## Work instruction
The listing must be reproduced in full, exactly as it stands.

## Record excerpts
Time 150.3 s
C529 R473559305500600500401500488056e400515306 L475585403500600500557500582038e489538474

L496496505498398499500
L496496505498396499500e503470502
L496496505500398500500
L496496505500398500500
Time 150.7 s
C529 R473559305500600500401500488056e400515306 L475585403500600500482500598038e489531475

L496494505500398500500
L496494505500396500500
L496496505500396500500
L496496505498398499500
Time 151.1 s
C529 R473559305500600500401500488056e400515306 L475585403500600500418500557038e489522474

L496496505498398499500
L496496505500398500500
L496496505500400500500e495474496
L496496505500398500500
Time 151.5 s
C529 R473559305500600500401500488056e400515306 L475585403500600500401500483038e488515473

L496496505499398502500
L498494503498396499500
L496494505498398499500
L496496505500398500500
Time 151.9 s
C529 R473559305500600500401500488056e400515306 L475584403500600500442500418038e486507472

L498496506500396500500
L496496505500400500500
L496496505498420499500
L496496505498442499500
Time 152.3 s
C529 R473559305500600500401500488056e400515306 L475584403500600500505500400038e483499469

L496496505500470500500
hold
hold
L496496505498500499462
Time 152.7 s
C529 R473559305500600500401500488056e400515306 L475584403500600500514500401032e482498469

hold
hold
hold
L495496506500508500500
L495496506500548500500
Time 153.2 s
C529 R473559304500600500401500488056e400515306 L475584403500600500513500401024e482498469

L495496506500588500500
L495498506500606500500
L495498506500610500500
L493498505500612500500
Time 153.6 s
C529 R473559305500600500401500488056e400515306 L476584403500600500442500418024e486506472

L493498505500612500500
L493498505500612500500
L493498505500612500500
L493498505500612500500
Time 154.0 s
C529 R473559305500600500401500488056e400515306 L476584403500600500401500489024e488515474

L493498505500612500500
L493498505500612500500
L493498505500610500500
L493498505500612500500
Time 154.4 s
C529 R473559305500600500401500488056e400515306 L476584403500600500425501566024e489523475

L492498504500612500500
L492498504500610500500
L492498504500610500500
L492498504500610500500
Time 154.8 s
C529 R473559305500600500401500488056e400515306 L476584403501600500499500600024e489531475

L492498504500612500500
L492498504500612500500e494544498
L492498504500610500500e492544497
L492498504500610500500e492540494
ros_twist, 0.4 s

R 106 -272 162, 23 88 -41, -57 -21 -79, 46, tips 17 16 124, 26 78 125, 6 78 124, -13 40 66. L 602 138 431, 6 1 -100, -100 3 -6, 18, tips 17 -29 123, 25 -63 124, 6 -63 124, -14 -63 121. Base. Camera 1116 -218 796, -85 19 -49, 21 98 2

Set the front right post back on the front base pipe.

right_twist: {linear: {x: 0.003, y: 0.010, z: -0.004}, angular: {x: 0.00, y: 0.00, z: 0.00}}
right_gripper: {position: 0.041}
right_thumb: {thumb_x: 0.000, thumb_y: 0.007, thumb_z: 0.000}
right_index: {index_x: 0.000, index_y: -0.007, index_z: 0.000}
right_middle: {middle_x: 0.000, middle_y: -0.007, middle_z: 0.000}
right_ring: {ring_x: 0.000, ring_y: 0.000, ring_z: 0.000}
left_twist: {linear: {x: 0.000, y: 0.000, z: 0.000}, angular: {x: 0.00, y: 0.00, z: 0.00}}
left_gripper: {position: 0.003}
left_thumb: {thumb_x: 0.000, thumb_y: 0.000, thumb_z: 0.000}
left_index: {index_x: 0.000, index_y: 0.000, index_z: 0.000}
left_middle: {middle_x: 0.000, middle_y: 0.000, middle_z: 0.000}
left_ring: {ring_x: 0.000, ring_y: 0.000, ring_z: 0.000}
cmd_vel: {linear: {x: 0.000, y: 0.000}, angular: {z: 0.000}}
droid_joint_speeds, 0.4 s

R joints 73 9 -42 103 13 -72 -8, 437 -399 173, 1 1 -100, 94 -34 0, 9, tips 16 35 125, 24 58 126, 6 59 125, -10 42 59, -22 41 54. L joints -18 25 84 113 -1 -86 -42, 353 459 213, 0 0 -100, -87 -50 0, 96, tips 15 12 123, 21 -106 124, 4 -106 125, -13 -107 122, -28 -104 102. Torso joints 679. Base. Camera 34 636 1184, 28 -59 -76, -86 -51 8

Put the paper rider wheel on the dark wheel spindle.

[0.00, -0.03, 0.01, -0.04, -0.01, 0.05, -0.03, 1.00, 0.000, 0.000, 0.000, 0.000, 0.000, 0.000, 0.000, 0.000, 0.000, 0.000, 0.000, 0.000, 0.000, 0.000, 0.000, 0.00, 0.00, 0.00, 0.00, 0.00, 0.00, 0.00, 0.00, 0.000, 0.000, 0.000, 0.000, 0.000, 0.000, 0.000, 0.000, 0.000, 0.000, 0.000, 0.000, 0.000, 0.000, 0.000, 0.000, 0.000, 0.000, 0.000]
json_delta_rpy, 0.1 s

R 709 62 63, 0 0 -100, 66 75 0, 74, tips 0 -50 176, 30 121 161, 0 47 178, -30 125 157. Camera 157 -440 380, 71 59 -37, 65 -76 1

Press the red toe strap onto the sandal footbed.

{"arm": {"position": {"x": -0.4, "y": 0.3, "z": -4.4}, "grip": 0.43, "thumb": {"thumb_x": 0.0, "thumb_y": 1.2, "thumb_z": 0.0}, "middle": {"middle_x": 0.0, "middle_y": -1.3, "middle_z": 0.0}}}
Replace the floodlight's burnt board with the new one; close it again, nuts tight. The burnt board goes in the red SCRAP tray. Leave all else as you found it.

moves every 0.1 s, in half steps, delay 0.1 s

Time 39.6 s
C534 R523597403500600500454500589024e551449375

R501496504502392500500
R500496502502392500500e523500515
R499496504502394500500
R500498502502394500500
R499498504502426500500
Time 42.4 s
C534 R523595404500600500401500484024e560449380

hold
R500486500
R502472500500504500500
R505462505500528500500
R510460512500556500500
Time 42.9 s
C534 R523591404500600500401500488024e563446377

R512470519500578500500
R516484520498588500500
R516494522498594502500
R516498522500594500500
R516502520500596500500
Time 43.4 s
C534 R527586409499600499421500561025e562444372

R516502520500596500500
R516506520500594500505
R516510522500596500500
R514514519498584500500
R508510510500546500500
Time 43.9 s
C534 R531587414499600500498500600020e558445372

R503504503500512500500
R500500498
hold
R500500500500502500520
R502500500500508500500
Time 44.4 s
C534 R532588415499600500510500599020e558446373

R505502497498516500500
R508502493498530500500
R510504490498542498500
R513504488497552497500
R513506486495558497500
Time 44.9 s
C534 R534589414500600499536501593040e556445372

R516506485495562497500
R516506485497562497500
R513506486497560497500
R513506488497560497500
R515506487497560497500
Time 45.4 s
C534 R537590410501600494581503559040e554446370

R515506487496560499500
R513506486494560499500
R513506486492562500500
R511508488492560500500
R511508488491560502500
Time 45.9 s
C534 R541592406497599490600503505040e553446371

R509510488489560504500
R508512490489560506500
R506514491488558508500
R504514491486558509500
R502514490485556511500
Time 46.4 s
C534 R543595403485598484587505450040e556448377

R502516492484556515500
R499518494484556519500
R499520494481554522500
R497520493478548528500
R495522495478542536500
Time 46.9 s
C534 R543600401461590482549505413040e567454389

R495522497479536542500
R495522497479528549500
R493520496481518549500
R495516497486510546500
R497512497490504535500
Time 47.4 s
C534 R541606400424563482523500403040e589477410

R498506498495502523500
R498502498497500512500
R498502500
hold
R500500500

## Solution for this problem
Time 150.3 s
C529 R473559305500600500401500488056e400515306 L475585403500600500557500582038e489538474

L496496505498398499500
L496496505498396499500e503470502
L496496505500398500500
L496496505500398500500
Time 150.7 s
C529 R473559305500600500401500488056e400515306 L475585403500600500482500598038e489531475

L496494505500398500500
L496494505500396500500
L496496505500396500500
L496496505498398499500
Time 151.1 s
C529 R473559305500600500401500488056e400515306 L475585403500600500418500557038e489522474

L496496505498398499500
L496496505500398500500
L496496505500400500500e495474496
L496496505500398500500
Time 151.5 s
C529 R473559305500600500401500488056e400515306 L475585403500600500401500483038e488515473

L496496505499398502500
L498494503498396499500
L496494505498398499500
L496496505500398500500
Time 151.9 s
C529 R473559305500600500401500488056e400515306 L475584403500600500442500418038e486507472

L498496506500396500500
L496496505500400500500
L496496505498420499500
L496496505498442499500
Time 152.3 s
C529 R473559305500600500401500488056e400515306 L475584403500600500505500400038e483499469

L496496505500470500500
hold
hold
L496496505498500499462
Time 152.7 s
C529 R473559305500600500401500488056e400515306 L475584403500600500514500401032e482498469

hold
hold
hold
L495496506500508500500
L495496506500548500500
Time 153.2 s
C529 R473559304500600500401500488056e400515306 L475584403500600500513500401024e482498469

L495496506500588500500
L495498506500606500500
L495498506500610500500
L493498505500612500500
Time 153.6 s
C529 R473559305500600500401500488056e400515306 L476584403500600500442500418024e486506472

L493498505500612500500
L493498505500612500500
L493498505500612500500
L493498505500612500500
Time 154.0 s
C529 R473559305500600500401500488056e400515306 L476584403500600500401500489024e488515474

L493498505500612500500
L493498505500612500500
L493498505500610500500
L493498505500612500500
Time 154.4 s
C529 R473559305500600500401500488056e400515306 L476584403500600500425501566024e489523475

L492498504500612500500
L492498504500610500500
L492498504500610500500
L492498504500610500500
Time 154.8 s
C529 R473559305500600500401500488056e400515306 L476584403501600500499500600024e489531475

L492498504500612500500
L492498504500612500500e494544498
L492498504500610500500e492544497
L492498504500610500500e492540494
ros_twist, 0.4 s

R 106 -272 162, 23 88 -41, -57 -21 -79, 46, tips 17 16 124, 26 78 125, 6 78 124, -13 40 66. L 602 138 431, 6 1 -100, -100 3 -6, 18, tips 17 -29 123, 25 -63 124, 6 -63 124, -14 -63 121. Base. Camera 1116 -218 796, -85 19 -49, 21 98 2

Set the front right post back on the front base pipe.

right_twist: {linear: {x: 0.003, y: 0.010, z: -0.004}, angular: {x: 0.00, y: 0.00, z: 0.00}}
right_gripper: {position: 0.041}
right_thumb: {thumb_x: 0.000, thumb_y: 0.007, thumb_z: 0.000}
right_index: {index_x: 0.000, index_y: -0.007, index_z: 0.000}
right_middle: {middle_x: 0.000, middle_y: -0.007, middle_z: 0.000}
right_ring: {ring_x: 0.000, ring_y: 0.000, ring_z: 0.000}
left_twist: {linear: {x: 0.000, y: 0.000, z: 0.000}, angular: {x: 0.00, y: 0.00, z: 0.00}}
left_gripper: {position: 0.003}
left_thumb: {thumb_x: 0.000, thumb_y: 0.000, thumb_z: 0.000}
left_index: {index_x: 0.000, index_y: 0.000, index_z: 0.000}
left_middle: {middle_x: 0.000, middle_y: 0.000, middle_z: 0.000}
left_ring: {ring_x: 0.000, ring_y: 0.000, ring_z: 0.000}
cmd_vel: {linear: {x: 0.000, y: 0.000}, angular: {z: 0.000}}
droid_joint_speeds, 0.4 s

R joints 73 9 -42 103 13 -72 -8, 437 -399 173, 1 1 -100, 94 -34 0, 9, tips 16 35 125, 24 58 126, 6 59 125, -10 42 59, -22 41 54. L joints -18 25 84 113 -1 -86 -42, 353 459 213, 0 0 -100, -87 -50 0, 96, tips 15 12 123, 21 -106 124, 4 -106 125, -13 -107 122, -28 -104 102. Torso joints 679. Base. Camera 34 636 1184, 28 -59 -76, -86 -51 8

Put the paper rider wheel on the dark wheel spindle.

[0.00, -0.03, 0.01, -0.04, -0.01, 0.05, -0.03, 1.00, 0.000, 0.000, 0.000, 0.000, 0.000, 0.000, 0.000, 0.000, 0.000, 0.000, 0.000, 0.000, 0.000, 0.000, 0.000, 0.00, 0.00, 0.00, 0.00, 0.00, 0.00, 0.00, 0.00, 0.000, 0.000, 0.000, 0.000, 0.000, 0.000, 0.000, 0.000, 0.000, 0.000, 0.000, 0.000, 0.000, 0.000, 0.000, 0.000, 0.000, 0.000, 0.000]
json_delta_rpy, 0.1 s

R 709 62 63, 0 0 -100, 66 75 0, 74, tips 0 -50 176, 30 121 161, 0 47 178, -30 125 157. Camera 157 -440 380, 71 59 -37, 65 -76 1

Press the red toe strap onto the sandal footbed.

{"arm": {"position": {"x": -0.4, "y": 0.3, "z": -4.4}, "grip": 0.43, "thumb": {"thumb_x": 0.0, "thumb_y": 1.2, "thumb_z": 0.0}, "middle": {"middle_x": 0.0, "middle_y": -1.3, "middle_z": 0.0}}}
Replace the floodlight's burnt board with the new one; close it again, nuts tight. The burnt board goes in the red SCRAP tray. Leave all else as you found it.

moves every 0.1 s, in half steps, delay 0.1 s

Time 39.6 s
C534 R523597403500600500454500589024e551449375

R501496504502392500500
R500496502502392500500e523500515
R499496504502394500500
R500498502502394500500
R499498504502426500500
Time 42.4 s
C534 R523595404500600500401500484024e560449380

hold
R500486500
R502472500500504500500
R505462505500528500500
R510460512500556500500
Time 42.9 s
C534 R523591404500600500401500488024e563446377

R512470519500578500500
R516484520498588500500
R516494522498594502500
R516498522500594500500
R516502520500596500500
Time 43.4 s
C534 R527586409499600499421500561025e562444372

R516502520500596500500
R516506520500594500505
R516510522500596500500
R514514519498584500500
R508510510500546500500
Time 43.9 s
C534 R531587414499600500498500600020e558445372

R503504503500512500500
R500500498
hold
R500500500500502500520
R502500500500508500500
Time 44.4 s
C534 R532588415499600500510500599020e558446373

R505502497498516500500
R508502493498530500500
R510504490498542498500
R513504488497552497500
R513506486495558497500
Time 44.9 s
C534 R534589414500600499536501593040e556445372

R516506485495562497500
R516506485497562497500
R513506486497560497500
R513506488497560497500
R515506487497560497500
Time 45.4 s
C534 R537590410501600494581503559040e554446370

R515506487496560499500
R513506486494560499500
R513506486492562500500
R511508488492560500500
R511508488491560502500
Time 45.9 s
C534 R541592406497599490600503505040e553446371

R509510488489560504500
R508512490489560506500
R506514491488558508500
R504514491486558509500
R502514490485556511500
Time 46.4 s
C534 R543595403485598484587505450040e556448377

R502516492484556515500
R499518494484556519500
R499520494481554522500
R497520493478548528500
R495522495478542536500
Time 46.9 s
C534 R543600401461590482549505413040e567454389

R495522497479536542500
R495522497479528549500
R493520496481518549500
R495516497486510546500
R497512497490504535500
Time 47.4 s
C534 R541606400424563482523500403040e589477410

R498506498495502523500
R498502498497500512500
R498502500
hold
R500500500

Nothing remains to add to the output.